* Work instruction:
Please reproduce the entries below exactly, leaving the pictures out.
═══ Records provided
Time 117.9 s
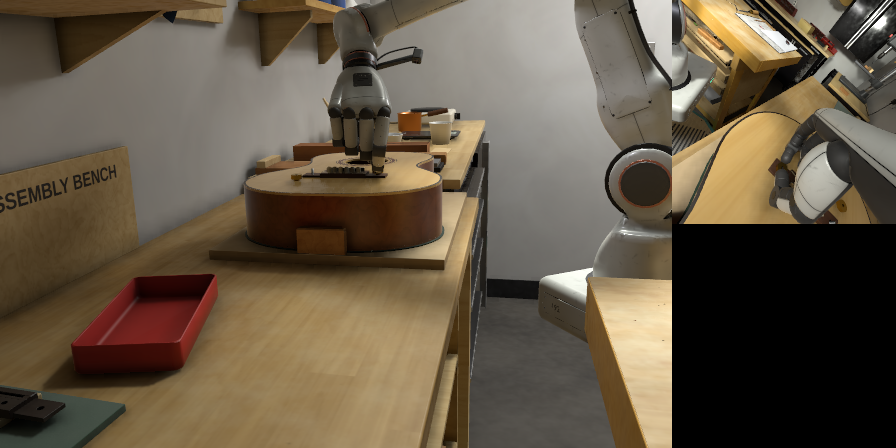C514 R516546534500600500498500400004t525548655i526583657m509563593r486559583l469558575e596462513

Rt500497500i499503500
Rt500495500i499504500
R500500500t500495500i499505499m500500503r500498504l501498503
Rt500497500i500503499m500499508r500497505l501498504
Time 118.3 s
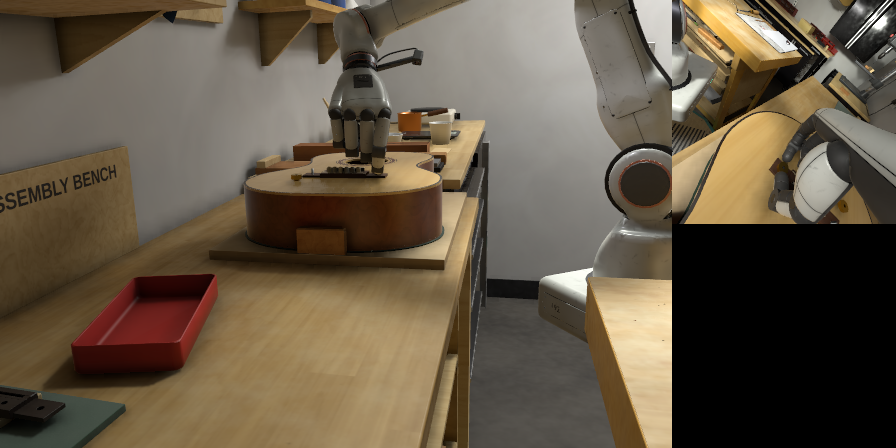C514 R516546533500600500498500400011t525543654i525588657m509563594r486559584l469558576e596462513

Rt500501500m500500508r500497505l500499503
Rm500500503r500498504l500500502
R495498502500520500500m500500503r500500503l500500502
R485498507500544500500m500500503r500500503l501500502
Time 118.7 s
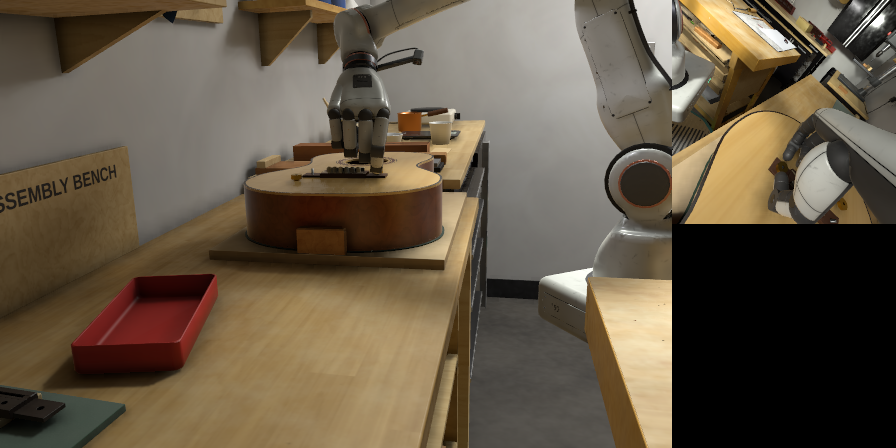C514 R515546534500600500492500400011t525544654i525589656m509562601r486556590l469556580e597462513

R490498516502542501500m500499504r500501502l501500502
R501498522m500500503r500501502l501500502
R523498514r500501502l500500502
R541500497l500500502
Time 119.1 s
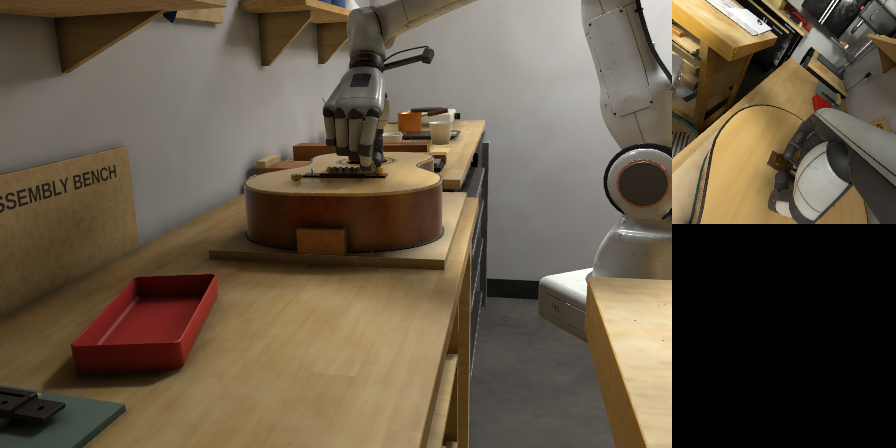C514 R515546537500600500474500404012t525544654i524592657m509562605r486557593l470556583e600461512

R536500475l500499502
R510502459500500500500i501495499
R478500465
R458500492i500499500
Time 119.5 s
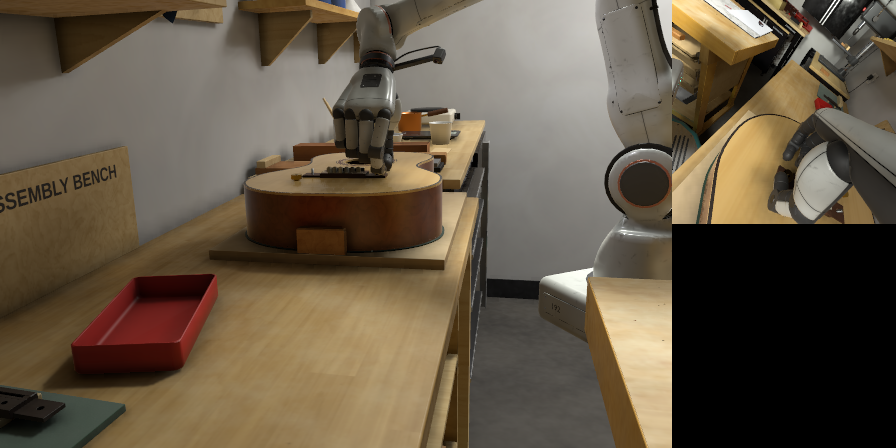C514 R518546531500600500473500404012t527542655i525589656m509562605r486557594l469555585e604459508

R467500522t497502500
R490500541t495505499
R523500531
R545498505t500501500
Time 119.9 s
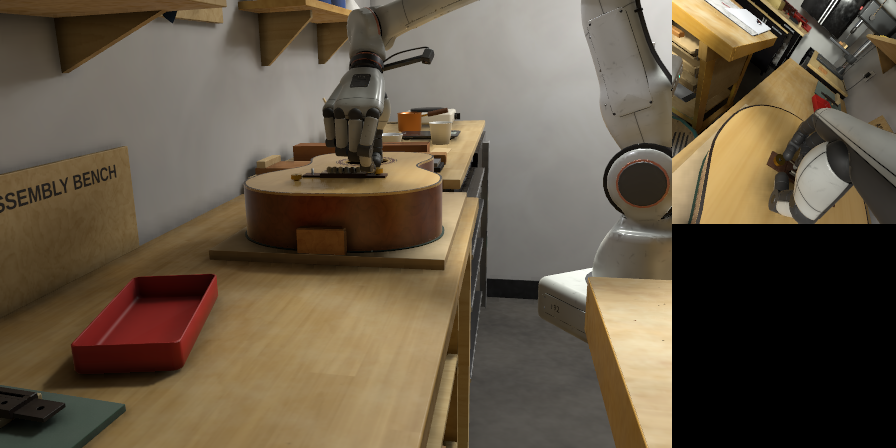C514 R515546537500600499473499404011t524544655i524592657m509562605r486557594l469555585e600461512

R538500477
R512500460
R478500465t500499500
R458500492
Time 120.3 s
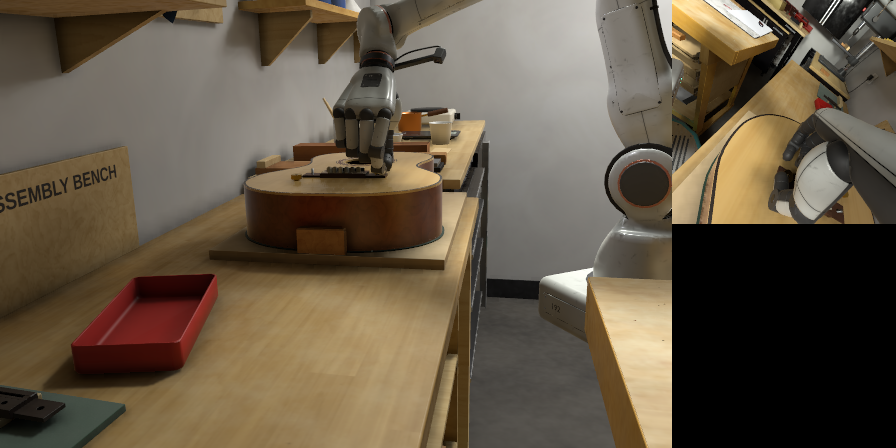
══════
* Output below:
Time 117.9 s
C514 R516546534500600500498500400004t525548655i526583657m509563593r486559583l469558575e596462513

Rt500497500i499503500
Rt500495500i499504500
R500500500t500495500i499505499m500500503r500498504l501498503
Rt500497500i500503499m500499508r500497505l501498504
Time 118.3 s
C514 R516546533500600500498500400011t525543654i525588657m509563594r486559584l469558576e596462513

Rt500501500m500500508r500497505l500499503
Rm500500503r500498504l500500502
R495498502500520500500m500500503r500500503l500500502
R485498507500544500500m500500503r500500503l501500502
Time 118.7 s
C514 R515546534500600500492500400011t525544654i525589656m509562601r486556590l469556580e597462513

R490498516502542501500m500499504r500501502l501500502
R501498522m500500503r500501502l501500502
R523498514r500501502l500500502
R541500497l500500502
Time 119.1 s
C514 R515546537500600500474500404012t525544654i524592657m509562605r486557593l470556583e600461512

R536500475l500499502
R510502459500500500500i501495499
R478500465
R458500492i500499500
Time 119.5 s
C514 R518546531500600500473500404012t527542655i525589656m509562605r486557594l469555585e604459508

R467500522t497502500
R490500541t495505499
R523500531
R545498505t500501500
Time 119.9 s
C514 R515546537500600499473499404011t524544655i524592657m509562605r486557594l469555585e600461512

R538500477
R512500460
R478500465t500499500
R458500492
Time 120.3 s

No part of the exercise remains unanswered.